Life cycle assessment of methanol production and conversion into various chemical intermediates and products

Transportation sector, particularly road transport, together with the industrial expansion stand out as key factors behind the unprecedented CO2 levels, hence the need for green fuel alternatives and sustainable technologies. The present investigation evaluates methanol (MeOH) production via direct CO2 hydrogenation, and conversion into valuable derivatives: i) formalin, ii) dimethyl ether (DME), iii) methyl tert-butyl ether (MTBE), and iv) biodiesel through modelling and simulation, as well as environmental assessment. Hydrogen is produced by water electrolysis considering three different energy scenarios: i) EU grid mix; ii) wind power; iii) hydro power.
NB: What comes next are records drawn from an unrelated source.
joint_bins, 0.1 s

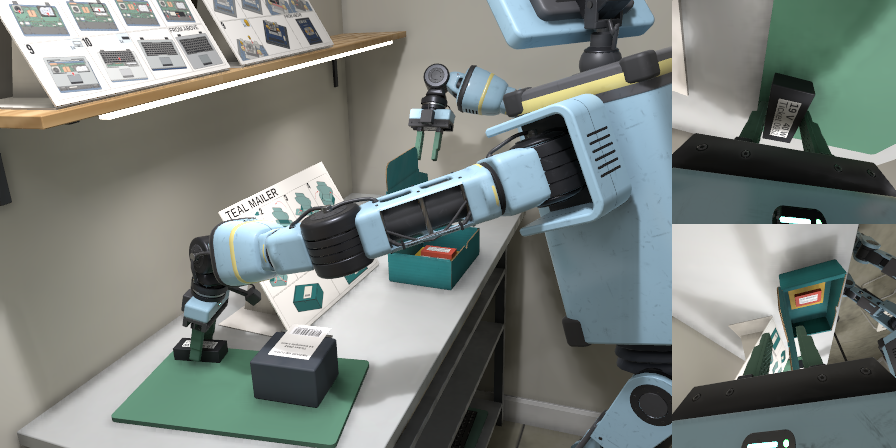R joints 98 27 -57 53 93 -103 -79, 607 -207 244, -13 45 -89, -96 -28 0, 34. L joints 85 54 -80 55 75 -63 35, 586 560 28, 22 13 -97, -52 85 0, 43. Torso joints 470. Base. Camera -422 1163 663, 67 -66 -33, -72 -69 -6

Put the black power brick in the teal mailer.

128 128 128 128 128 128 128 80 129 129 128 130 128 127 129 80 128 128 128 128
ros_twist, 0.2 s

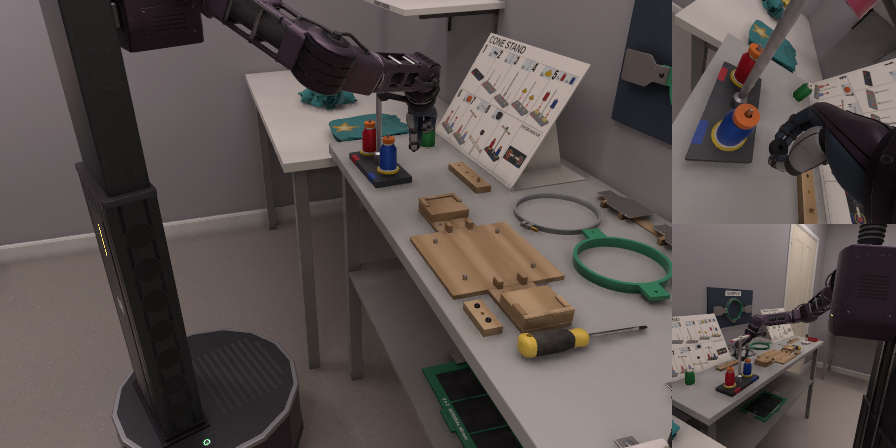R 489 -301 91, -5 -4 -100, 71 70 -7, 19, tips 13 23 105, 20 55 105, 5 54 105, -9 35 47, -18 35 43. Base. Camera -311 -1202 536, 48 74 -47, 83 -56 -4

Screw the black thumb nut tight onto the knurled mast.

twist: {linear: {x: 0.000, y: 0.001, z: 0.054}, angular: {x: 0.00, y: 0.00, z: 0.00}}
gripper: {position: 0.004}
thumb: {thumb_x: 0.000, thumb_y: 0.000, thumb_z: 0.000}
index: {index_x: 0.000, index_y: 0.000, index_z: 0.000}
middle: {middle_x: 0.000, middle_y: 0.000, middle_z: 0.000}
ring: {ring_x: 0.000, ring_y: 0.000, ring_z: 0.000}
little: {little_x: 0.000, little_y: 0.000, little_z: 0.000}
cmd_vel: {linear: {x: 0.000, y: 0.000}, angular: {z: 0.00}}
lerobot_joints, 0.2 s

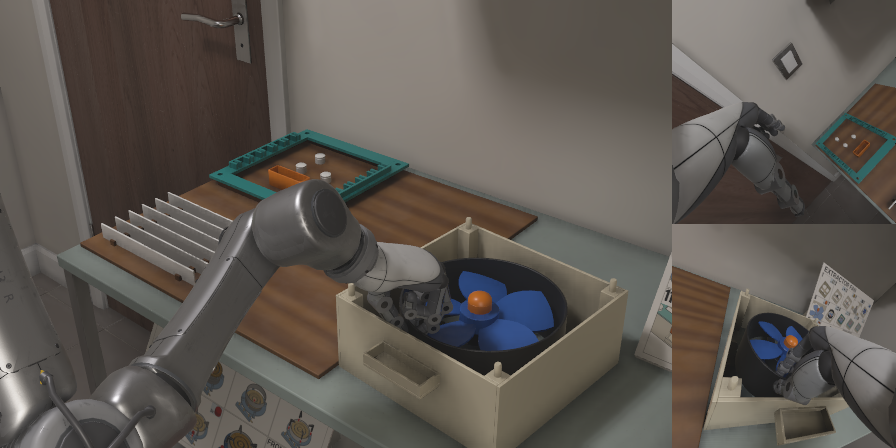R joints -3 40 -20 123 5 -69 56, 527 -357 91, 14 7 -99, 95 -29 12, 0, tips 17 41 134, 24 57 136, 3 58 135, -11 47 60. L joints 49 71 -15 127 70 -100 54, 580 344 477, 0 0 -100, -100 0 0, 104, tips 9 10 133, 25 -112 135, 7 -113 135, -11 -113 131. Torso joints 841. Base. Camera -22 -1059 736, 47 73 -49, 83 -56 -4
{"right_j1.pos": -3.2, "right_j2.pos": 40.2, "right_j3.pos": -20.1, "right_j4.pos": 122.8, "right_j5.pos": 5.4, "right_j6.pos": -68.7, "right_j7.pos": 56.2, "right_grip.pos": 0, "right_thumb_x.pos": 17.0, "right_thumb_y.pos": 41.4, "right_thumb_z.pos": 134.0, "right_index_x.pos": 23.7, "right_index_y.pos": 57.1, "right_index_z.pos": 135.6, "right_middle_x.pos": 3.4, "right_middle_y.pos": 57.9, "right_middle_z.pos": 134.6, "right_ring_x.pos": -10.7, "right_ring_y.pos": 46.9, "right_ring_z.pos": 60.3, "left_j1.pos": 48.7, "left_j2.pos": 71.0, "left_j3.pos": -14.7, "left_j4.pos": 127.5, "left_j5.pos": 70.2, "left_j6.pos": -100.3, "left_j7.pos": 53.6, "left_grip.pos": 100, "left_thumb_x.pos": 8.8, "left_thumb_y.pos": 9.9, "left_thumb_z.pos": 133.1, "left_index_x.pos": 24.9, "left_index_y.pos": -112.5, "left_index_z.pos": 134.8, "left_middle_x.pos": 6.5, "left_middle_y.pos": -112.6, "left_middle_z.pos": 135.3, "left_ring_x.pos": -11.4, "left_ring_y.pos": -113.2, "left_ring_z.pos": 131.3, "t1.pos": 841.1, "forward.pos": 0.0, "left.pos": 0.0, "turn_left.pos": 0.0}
The amount of CO2 needed is obtained from cement manufacturing through a chemical scrubbing process using Methyl-Di-Ethanol-Amine (MDEA). The environmental analysis is carried out following the Life Cycle Assessment (LCA) methodology using GaBi software, and ReCiPe as impact assessment method. The key performance indexes, main product purity (>99%) and energy requirements (i.e., 1.72 MWe/t, and 5.89 MWe/t respectively) point towards alkali biodiesel, and MTBE production as the most promising MeOH conversion routes. The environmental analysis highlights that MeOH production and conversion towards alkali biodiesel process displays the lowest impact score for each energy scenario. The second-best conversion route is MTBE when using the grid mix energy scenario, and formalin when wind or hydro power is considered.